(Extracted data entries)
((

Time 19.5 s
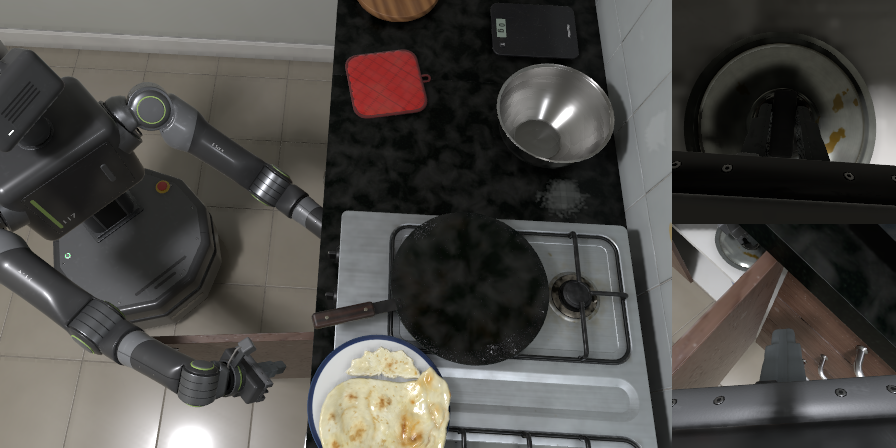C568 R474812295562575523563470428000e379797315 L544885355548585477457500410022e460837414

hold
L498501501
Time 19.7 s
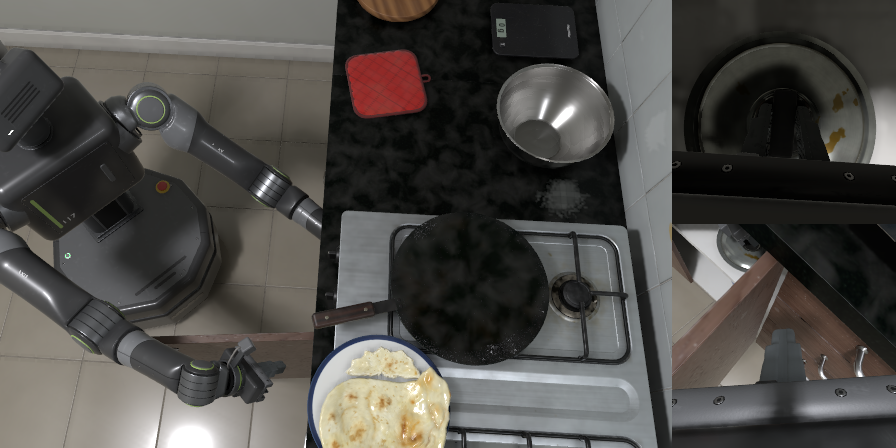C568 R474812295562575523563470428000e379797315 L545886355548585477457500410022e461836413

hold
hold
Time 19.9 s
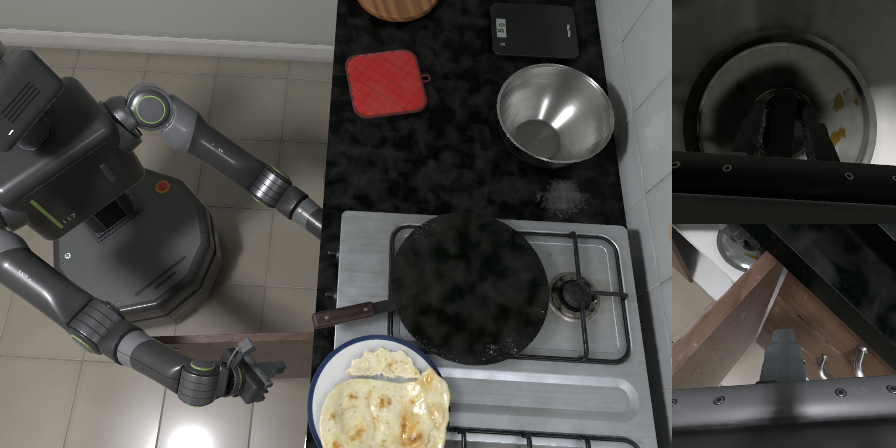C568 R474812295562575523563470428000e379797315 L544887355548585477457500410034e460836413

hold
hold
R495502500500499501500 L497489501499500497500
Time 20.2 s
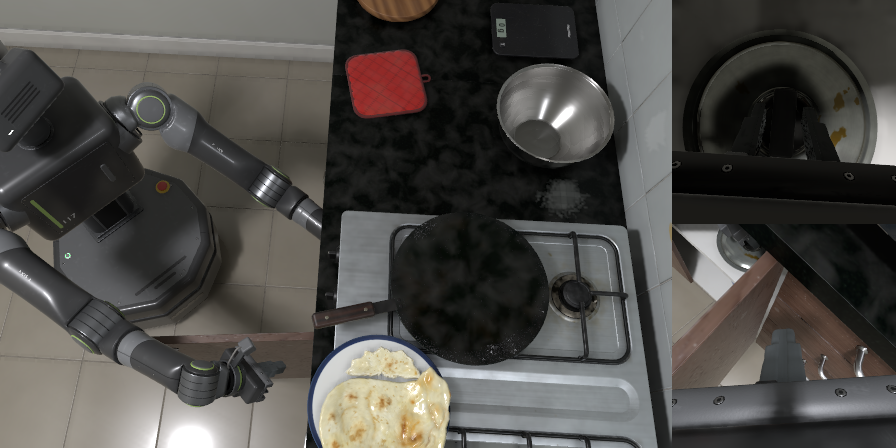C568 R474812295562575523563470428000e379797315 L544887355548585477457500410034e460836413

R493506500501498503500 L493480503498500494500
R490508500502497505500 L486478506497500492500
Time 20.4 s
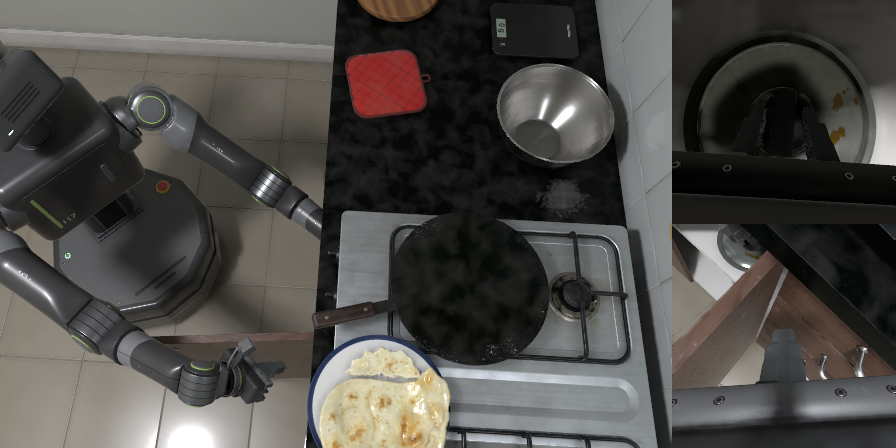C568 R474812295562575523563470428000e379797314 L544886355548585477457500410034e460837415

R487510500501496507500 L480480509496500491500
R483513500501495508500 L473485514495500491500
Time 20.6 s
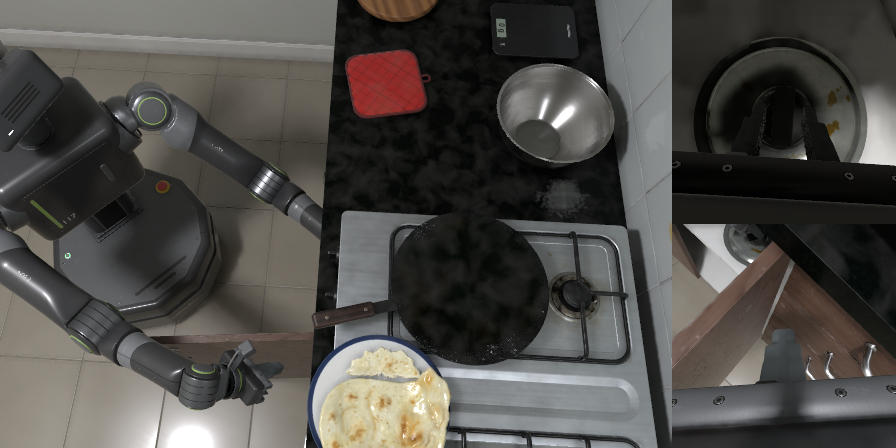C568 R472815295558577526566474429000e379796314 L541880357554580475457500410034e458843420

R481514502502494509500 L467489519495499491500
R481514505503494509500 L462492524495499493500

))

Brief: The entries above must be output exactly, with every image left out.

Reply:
Time 19.5 s
C568 R474812295562575523563470428000e379797315 L544885355548585477457500410022e460837414

hold
L498501501
Time 19.7 s
C568 R474812295562575523563470428000e379797315 L545886355548585477457500410022e461836413

hold
hold
Time 19.9 s
C568 R474812295562575523563470428000e379797315 L544887355548585477457500410034e460836413

hold
hold
R495502500500499501500 L497489501499500497500
Time 20.2 s
C568 R474812295562575523563470428000e379797315 L544887355548585477457500410034e460836413

R493506500501498503500 L493480503498500494500
R490508500502497505500 L486478506497500492500
Time 20.4 s
C568 R474812295562575523563470428000e379797314 L544886355548585477457500410034e460837415

R487510500501496507500 L480480509496500491500
R483513500501495508500 L473485514495500491500
Time 20.6 s
C568 R472815295558577526566474429000e379796314 L541880357554580475457500410034e458843420

R481514502502494509500 L467489519495499491500
R481514505503494509500 L462492524495499493500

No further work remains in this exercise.